我們不斷地聊天。我對羅說,我很喜歡飛機起飛的那個時刻,加速的暈眩裡心裡有無限歡喜。羅看著我,他的眼光突然疼痛。

中午的時候,我們去菜場買菜,然後借我喜歡的恐怖片。羅在廚房裡做飯,我看著看著又睡著了。迷糊中突然渾身出汗,覺得自己是一個人在異鄉的房間裡醒來,遠離父母,生活奔波流離,也不再見到曾經愛過的人。已經光線黯淡的房間裡,忍不住掉淚。羅在房門外默默地站了一會,然後走開。

兩個人安靜地吃晚飯。羅的妻子和女兒打電話過來,羅用溫和忍耐的語氣應對。一個男人獨自在異鄉孤獨生活,靠工作來麻醉自己。我記得他電話裡的哭泣,在情緒崩潰的時候,羅也許手足無措。但我不知道該如何安慰,所以只能沉默相對。我勸他,不如離婚,重新開始生活。羅說,算了。

他擺了擺手。他說,只要在工作,他就不會被內心的孤獨感摧毀。他說,他抗爭了很久,已經累了不象我。我還年輕。有大把的時間。

空蕩蕩的房間,一個人的生活。孤獨象空氣無從逃避。羅的眼神一貫憂鬱。而我,我只是懼怕生活的麻木把我淹沒。只能一次次奮力地躍出海面,尋求呼吸。寧可被捕捉。不願意被窒息。

送我回家的途中,下起很大的雨。秋天的寒意一天天加深。是我喜歡的季節。大雨中,我們走過黑暗的巷子去大路上攔計程車。雨水冰涼。羅說,答應我不要一個人走。我說不會,會有人接或會有人送。很多東西都不能帶走。但會記得帶上那幾盤德國CD。不管我在哪一個城市。

你走了以後也許我也該離開這個城市了。羅在夜色中安靜的聲音。我說,去哪裡。羅無言。然後他說,你送我的手套我一直都沒有用。一生都不會用它。

坐在TAXI裡面,羅隔著玻璃窗對我擺手。雨水模糊了他的面容。我安靜地看了他1分鐘。然後用淡然的口吻叫司機開車。

16。交換

那年他19歲,在阿姨家裡度過他唯一的一次南方假期。

她是鄰居的女孩。繼母對她不好。他第一次見到她。她穿著一條髒髒的白色棉布裙子,臉上有紅腫的手指印,滿臉淚水卻神情冷漠。他蹲在她的面前,他說,你喜歡小狗嗎。他把自己撿來的一條白色小狗放在竹籃裡給她看。

他說,你笑一笑,我就把它送給你。

他給了她一段快樂溫暖的時光。帶她去釣魚,捉蝴蝶,看著她的笑容爛漫無邪。

她生日的那天,他帶她去逛夜市,送給她一枚紅色的蝴蝶髮夾。
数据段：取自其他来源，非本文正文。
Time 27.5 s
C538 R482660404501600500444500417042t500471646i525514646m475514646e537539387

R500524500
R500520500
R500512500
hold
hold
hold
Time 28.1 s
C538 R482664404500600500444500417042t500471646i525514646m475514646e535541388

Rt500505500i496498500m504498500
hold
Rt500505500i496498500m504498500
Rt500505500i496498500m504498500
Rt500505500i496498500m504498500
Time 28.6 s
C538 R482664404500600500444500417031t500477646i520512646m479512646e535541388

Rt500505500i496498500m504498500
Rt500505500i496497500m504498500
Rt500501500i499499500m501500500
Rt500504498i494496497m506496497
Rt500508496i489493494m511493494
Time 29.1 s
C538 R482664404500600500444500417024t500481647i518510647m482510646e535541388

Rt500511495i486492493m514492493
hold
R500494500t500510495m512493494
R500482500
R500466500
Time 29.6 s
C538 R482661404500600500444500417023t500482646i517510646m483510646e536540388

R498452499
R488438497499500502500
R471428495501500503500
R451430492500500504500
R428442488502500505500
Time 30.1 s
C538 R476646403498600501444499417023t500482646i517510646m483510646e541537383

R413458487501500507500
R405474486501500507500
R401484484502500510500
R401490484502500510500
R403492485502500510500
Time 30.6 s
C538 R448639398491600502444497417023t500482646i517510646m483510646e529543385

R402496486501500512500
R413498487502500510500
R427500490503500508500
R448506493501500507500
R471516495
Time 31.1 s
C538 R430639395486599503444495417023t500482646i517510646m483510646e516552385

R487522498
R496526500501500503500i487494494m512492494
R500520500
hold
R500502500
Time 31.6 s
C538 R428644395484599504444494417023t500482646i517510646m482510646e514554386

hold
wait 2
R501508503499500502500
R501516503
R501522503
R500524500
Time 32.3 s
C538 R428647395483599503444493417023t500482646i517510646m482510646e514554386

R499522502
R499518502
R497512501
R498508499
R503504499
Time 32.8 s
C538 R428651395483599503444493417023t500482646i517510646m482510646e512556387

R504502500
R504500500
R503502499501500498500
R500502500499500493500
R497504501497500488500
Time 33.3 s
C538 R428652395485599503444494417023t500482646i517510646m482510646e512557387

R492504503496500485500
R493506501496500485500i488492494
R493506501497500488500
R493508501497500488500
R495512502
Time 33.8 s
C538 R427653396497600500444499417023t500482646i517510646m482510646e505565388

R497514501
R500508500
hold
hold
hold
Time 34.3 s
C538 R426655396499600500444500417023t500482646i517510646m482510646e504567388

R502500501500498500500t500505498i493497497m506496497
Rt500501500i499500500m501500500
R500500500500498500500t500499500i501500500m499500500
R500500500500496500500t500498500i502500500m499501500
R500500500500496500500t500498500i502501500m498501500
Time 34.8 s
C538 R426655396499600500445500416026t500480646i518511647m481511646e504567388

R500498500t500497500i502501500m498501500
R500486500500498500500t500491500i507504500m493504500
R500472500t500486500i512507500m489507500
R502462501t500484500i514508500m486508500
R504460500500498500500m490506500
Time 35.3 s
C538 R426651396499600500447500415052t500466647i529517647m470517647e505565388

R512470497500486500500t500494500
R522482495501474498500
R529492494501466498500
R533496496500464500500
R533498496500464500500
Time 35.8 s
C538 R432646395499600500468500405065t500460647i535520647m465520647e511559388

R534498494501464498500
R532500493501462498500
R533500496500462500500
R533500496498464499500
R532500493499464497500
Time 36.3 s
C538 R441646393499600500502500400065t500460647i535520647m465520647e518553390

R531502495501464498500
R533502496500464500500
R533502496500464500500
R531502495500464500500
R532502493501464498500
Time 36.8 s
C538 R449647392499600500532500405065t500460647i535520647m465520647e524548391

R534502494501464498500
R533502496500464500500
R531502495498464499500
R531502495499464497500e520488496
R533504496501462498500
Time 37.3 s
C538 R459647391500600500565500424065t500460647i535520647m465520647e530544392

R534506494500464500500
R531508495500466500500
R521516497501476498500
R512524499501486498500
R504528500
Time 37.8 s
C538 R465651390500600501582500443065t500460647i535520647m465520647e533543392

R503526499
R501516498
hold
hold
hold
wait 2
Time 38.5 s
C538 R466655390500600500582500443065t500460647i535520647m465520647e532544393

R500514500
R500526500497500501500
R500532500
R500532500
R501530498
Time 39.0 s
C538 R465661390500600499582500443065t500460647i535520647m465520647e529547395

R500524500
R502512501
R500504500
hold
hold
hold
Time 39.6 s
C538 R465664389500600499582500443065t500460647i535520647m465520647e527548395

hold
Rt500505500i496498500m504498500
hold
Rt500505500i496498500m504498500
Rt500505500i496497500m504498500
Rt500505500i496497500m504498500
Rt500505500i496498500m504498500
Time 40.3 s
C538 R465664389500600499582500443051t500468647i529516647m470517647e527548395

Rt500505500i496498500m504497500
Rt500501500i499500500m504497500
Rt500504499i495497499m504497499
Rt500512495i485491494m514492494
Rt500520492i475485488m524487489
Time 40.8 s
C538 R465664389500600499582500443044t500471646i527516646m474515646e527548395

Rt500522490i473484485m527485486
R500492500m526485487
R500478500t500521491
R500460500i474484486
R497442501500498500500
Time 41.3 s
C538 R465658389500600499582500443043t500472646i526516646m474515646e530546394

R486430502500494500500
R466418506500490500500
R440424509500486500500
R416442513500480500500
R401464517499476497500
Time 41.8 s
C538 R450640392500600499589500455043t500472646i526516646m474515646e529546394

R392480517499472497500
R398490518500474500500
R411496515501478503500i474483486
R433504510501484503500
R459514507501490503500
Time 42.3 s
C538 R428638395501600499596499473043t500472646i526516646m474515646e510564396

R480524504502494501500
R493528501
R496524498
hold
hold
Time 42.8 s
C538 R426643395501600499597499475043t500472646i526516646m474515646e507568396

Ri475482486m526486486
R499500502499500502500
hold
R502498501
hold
他說,你要相信自己,有一天,你會象一隻蝴蝶一樣,飛到自己想去的地方。

一個月後,他動身去北方。在火車站裡,她抱著小狗不肯離開。喧囂的站臺上,他把頭探到車窗外向她揮手。她踮著腳,認真地問他,如果我長大以後,我可不可以嫁你。火車已經開動。他微笑著哄她高興,他說,可以。然後火車駛出了南方的小站,她孤單地跟著火車奔跑,終於追不上。那一年,她是8歲。

一直到他大學畢業,開始上班,他沒有再回到過南方。她始終寫信給他。從小學生的稚嫩字型開始。一筆一劃地告訴他,她和小狗的生活。他從來不回信,只在她生日和新年的時候,寄給她漂亮的卡片。上面寫著祝小乖和小藍健康快樂。小乖是狗的名字,藍是她的名字。

3年以後,小乖生病死去。她在信裡對他說,小乖已經離開我,但我心裡的希望還在。雖然我知道我不會有蝴蝶的翅膀,可是一定會去自己想去的地方。

初中畢業的假期,她告訴他她要去北京。他們整整七年沒有相見。

他在火車站裡等她。從擁擠人群裡出現的15歲女孩,穿著白色的棉布裙子,黑色的眼睛灼然明亮。